Spleeter: [Discussion] Using Spleeter pretrained tensorflow models directly

Created on 1 Dec 2019  Â·  19Comments  Â·  Source: deezer/spleeter

I'm mostly interested in using Spleeter's pretrained models directly within my C++ application, skipping as much as possible the provided python scripts.

My understanding of how to use those pretrained models is as follow (based on the 4stems base_config.json) :

  1. convert audio data to 44100Hz/stereo/float32
  2. transform it to 2 complex spectrograms (one per channel, fft size 4096 samples, hann windowing, fft step 1024 samples)
  3. convert the 2 complex spectrograms to 2 magnitude spectrograms
  4. take the first 512 ffts/lowest 1024 bins of those 2 magnitude spectrogram, resulting in a 512x1024x2 float32 data block
  5. feed that 512x1024x2 float32 data block to the pretrained model (using tensorflow), and get 4 512x1024x2 float32 prediction data blocks back
  6. use the resulting 4 predictions, the original magnitude spectrogram and the separation_exponent to compute 4 instruments masks: instrument_masks=(predictions^separation_exponent)/(original_magnitude_spectrogram^separation_exponent)
  7. apply the instrument mask to the original complex spectrograms and compute the inverse transforms to get 4 audio stems
  8. move by 512 ffts, and do it again from step 4 until the end of the file.

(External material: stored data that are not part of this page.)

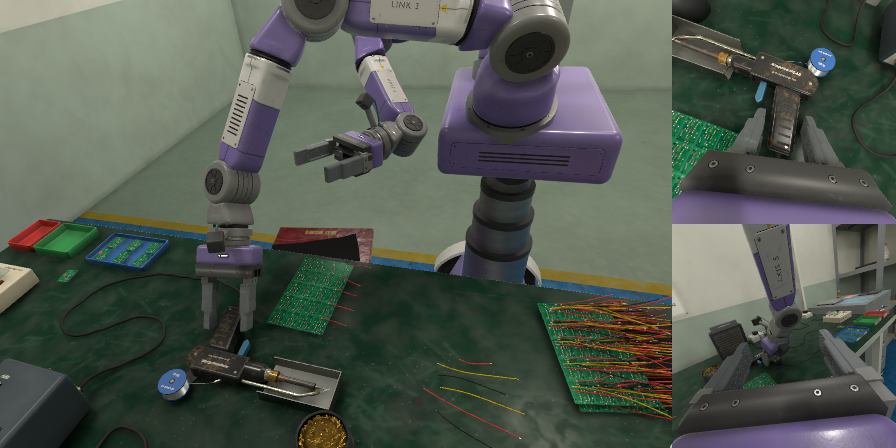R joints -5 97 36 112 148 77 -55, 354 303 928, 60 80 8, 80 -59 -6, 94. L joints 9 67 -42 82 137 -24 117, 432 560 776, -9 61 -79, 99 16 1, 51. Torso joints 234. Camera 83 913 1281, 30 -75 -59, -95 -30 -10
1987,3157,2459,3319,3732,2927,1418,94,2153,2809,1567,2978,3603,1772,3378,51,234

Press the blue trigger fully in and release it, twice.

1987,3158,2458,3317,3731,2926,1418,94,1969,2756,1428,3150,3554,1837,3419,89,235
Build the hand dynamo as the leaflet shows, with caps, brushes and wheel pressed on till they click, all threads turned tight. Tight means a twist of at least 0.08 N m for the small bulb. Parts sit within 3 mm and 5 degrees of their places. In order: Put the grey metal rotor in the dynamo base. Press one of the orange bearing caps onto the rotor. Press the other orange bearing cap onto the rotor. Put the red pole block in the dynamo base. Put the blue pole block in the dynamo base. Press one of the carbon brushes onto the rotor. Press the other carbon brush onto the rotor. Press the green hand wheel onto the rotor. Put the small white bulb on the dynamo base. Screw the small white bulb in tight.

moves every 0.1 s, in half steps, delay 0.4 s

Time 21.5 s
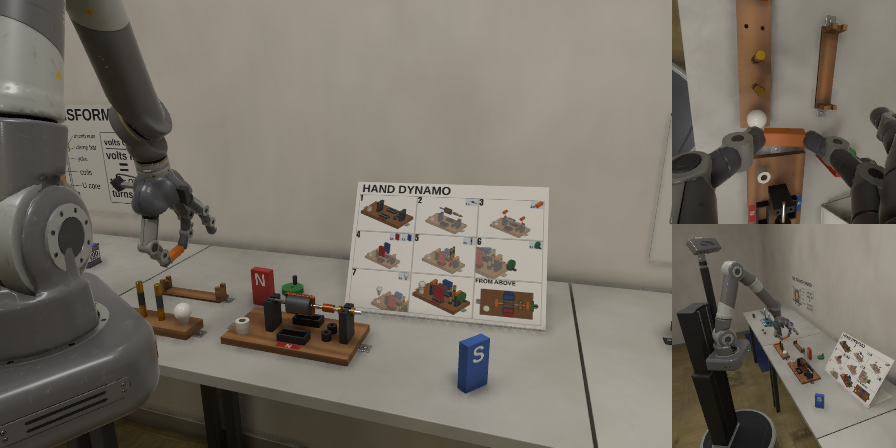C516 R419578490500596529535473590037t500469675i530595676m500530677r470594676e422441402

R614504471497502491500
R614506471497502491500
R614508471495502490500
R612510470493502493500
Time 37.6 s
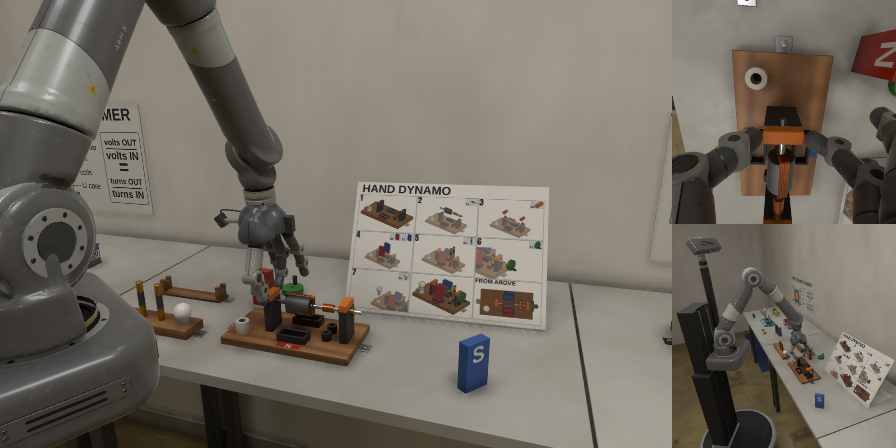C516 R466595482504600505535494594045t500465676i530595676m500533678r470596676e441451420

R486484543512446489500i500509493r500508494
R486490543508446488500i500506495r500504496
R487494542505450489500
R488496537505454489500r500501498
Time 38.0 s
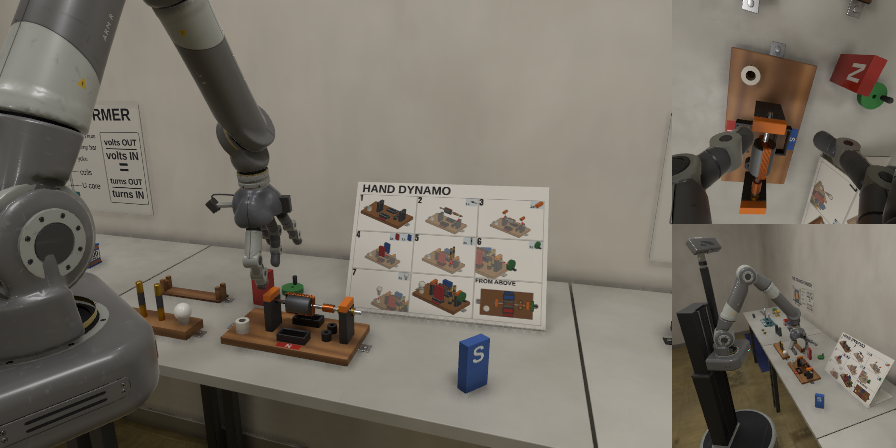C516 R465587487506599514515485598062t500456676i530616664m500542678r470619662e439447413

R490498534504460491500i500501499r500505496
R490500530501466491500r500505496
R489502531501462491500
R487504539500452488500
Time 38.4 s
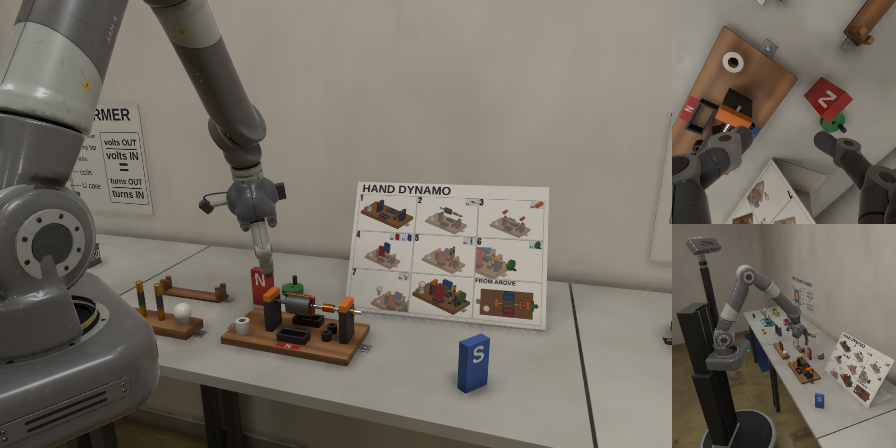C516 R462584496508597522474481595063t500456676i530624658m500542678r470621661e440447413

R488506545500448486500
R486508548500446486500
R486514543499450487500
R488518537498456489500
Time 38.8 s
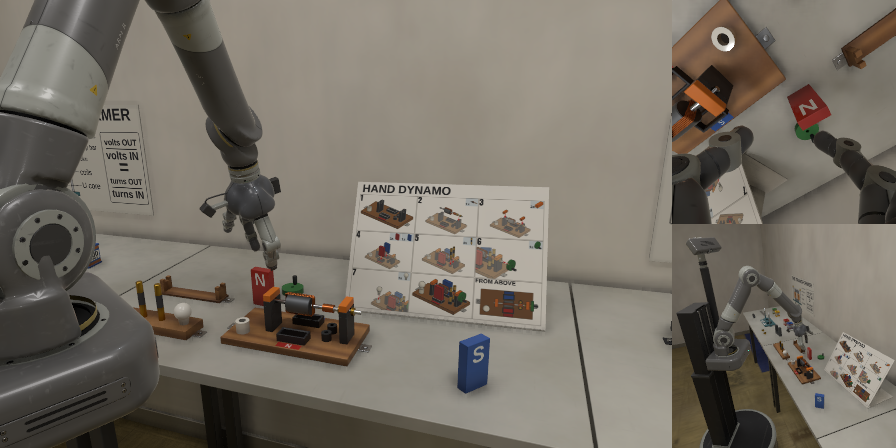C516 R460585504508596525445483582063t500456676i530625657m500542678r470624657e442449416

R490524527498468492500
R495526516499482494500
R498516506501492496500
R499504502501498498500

Am I correct or did I misunderstand or missed something ? Is the tensorflow model inputting and outputting float32 numbers ?

thanks !

question

Most helpful comment

Hi @divideconcept. In the .pb files we are exporting and that you can integrate in your app using the c++ tensorflow API, all the operations you list are already included. When you load the graph in your app, you only need to care about feeding it the raw waveform as (-1, 2) shaped float32 array. You will get the stems as output. You can check the content of the graph with tensorboard.

That being said, if you want for some reason to do the DSP part yourself and only use the Unet part of the graph, then yes, you are definitely on the right track. Just make sure in step 7 to also apply Hann windowing when computing the inverse Fourier transforms. When reconstructing the raw audio, mind the overlap between windows. It is actually a STFT you are inverting. You will need to divide the result of summing the overlapping frames by 1.5 to account for the two Hann windows and the overlap of 1/4th. Depending on the implementation of the inverse transform you might also need to divide the raw audio you get after inversion by the window length.

Hope that helps.

All 19 comments

Hi @divideconcept. In the .pb files we are exporting and that you can integrate in your app using the c++ tensorflow API, all the operations you list are already included. When you load the graph in your app, you only need to care about feeding it the raw waveform as (-1, 2) shaped float32 array. You will get the stems as output. You can check the content of the graph with tensorboard.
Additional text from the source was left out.